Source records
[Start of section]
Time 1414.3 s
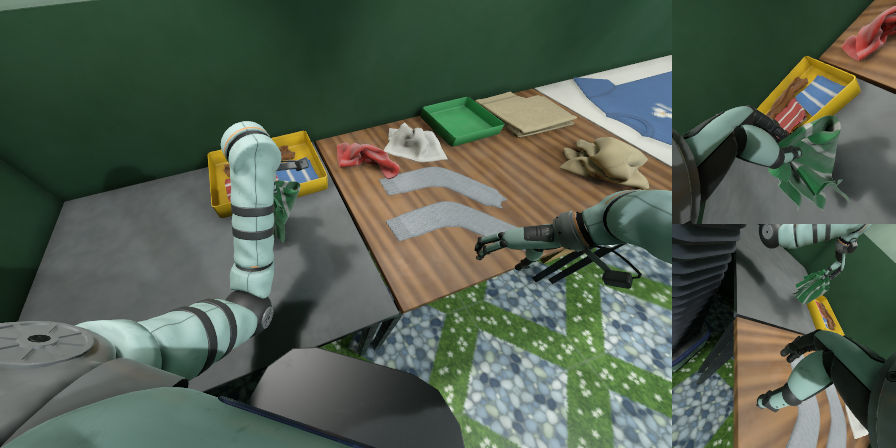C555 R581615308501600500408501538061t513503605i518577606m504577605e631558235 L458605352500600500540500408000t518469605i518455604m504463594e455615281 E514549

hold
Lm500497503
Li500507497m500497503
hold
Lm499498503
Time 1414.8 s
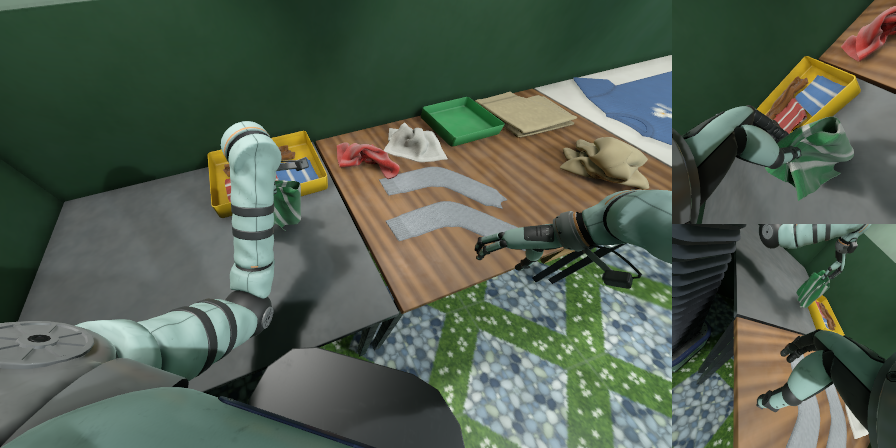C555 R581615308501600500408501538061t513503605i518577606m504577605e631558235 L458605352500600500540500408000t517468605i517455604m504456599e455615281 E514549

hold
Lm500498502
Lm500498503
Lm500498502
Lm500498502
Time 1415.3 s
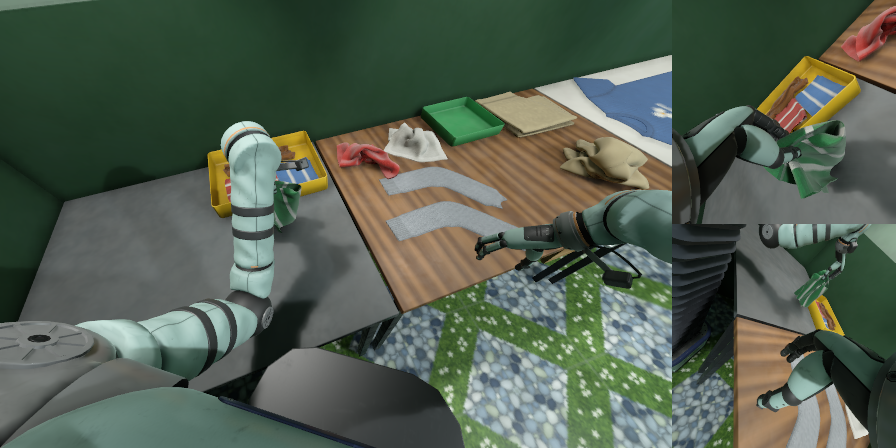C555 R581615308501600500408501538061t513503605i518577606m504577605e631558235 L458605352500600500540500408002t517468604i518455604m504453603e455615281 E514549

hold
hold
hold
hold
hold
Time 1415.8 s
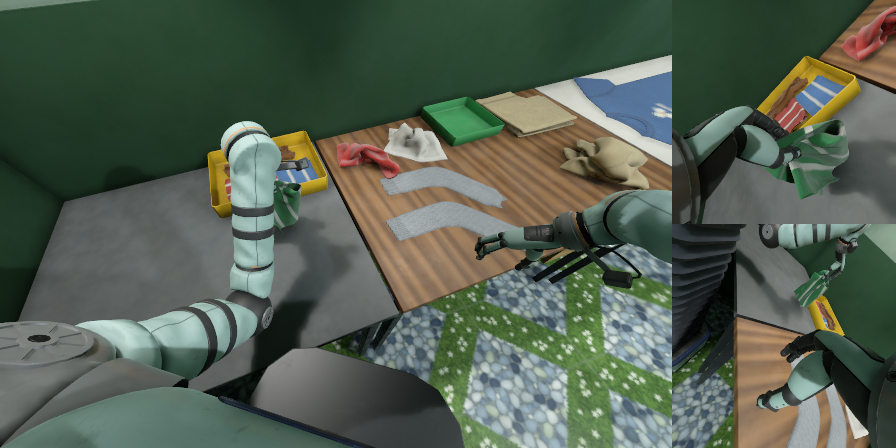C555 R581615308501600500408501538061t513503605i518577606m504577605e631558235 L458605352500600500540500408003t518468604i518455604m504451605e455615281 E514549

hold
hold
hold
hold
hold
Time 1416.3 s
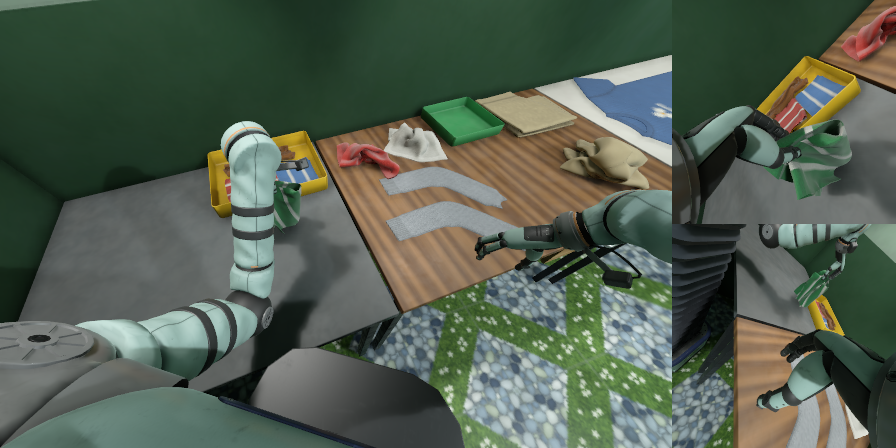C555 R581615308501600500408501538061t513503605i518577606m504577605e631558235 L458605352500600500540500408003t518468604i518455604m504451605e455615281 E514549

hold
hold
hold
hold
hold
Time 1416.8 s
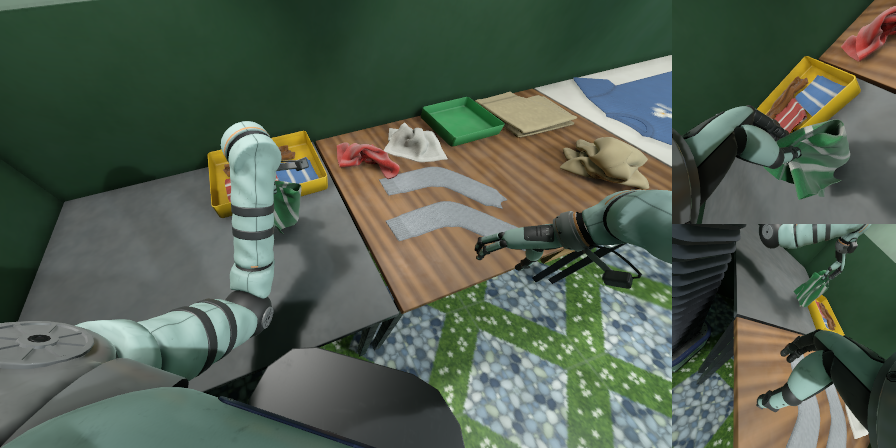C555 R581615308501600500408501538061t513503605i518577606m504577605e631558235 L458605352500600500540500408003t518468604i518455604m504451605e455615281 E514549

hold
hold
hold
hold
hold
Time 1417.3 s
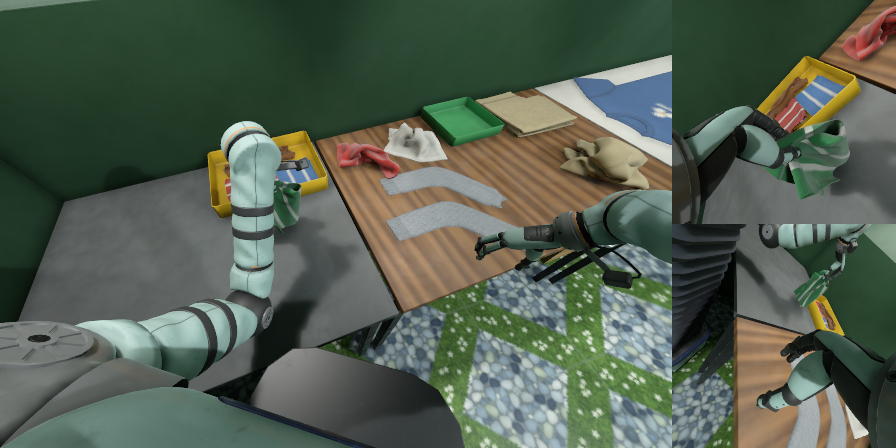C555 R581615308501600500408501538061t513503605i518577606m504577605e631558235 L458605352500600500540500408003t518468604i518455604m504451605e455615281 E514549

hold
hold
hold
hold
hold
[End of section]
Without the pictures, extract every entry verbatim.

Time 1414.3 s
C555 R581615308501600500408501538061t513503605i518577606m504577605e631558235 L458605352500600500540500408000t518469605i518455604m504463594e455615281 E514549

hold
Lm500497503
Li500507497m500497503
hold
Lm499498503
Time 1414.8 s
C555 R581615308501600500408501538061t513503605i518577606m504577605e631558235 L458605352500600500540500408000t517468605i517455604m504456599e455615281 E514549

hold
Lm500498502
Lm500498503
Lm500498502
Lm500498502
Time 1415.3 s
C555 R581615308501600500408501538061t513503605i518577606m504577605e631558235 L458605352500600500540500408002t517468604i518455604m504453603e455615281 E514549

hold
hold
hold
hold
hold
Time 1415.8 s
C555 R581615308501600500408501538061t513503605i518577606m504577605e631558235 L458605352500600500540500408003t518468604i518455604m504451605e455615281 E514549

hold
hold
hold
hold
hold
Time 1416.3 s
C555 R581615308501600500408501538061t513503605i518577606m504577605e631558235 L458605352500600500540500408003t518468604i518455604m504451605e455615281 E514549

hold
hold
hold
hold
hold
Time 1416.8 s
C555 R581615308501600500408501538061t513503605i518577606m504577605e631558235 L458605352500600500540500408003t518468604i518455604m504451605e455615281 E514549

hold
hold
hold
hold
hold
Time 1417.3 s
C555 R581615308501600500408501538061t513503605i518577606m504577605e631558235 L458605352500600500540500408003t518468604i518455604m504451605e455615281 E514549

hold
hold
hold
hold
hold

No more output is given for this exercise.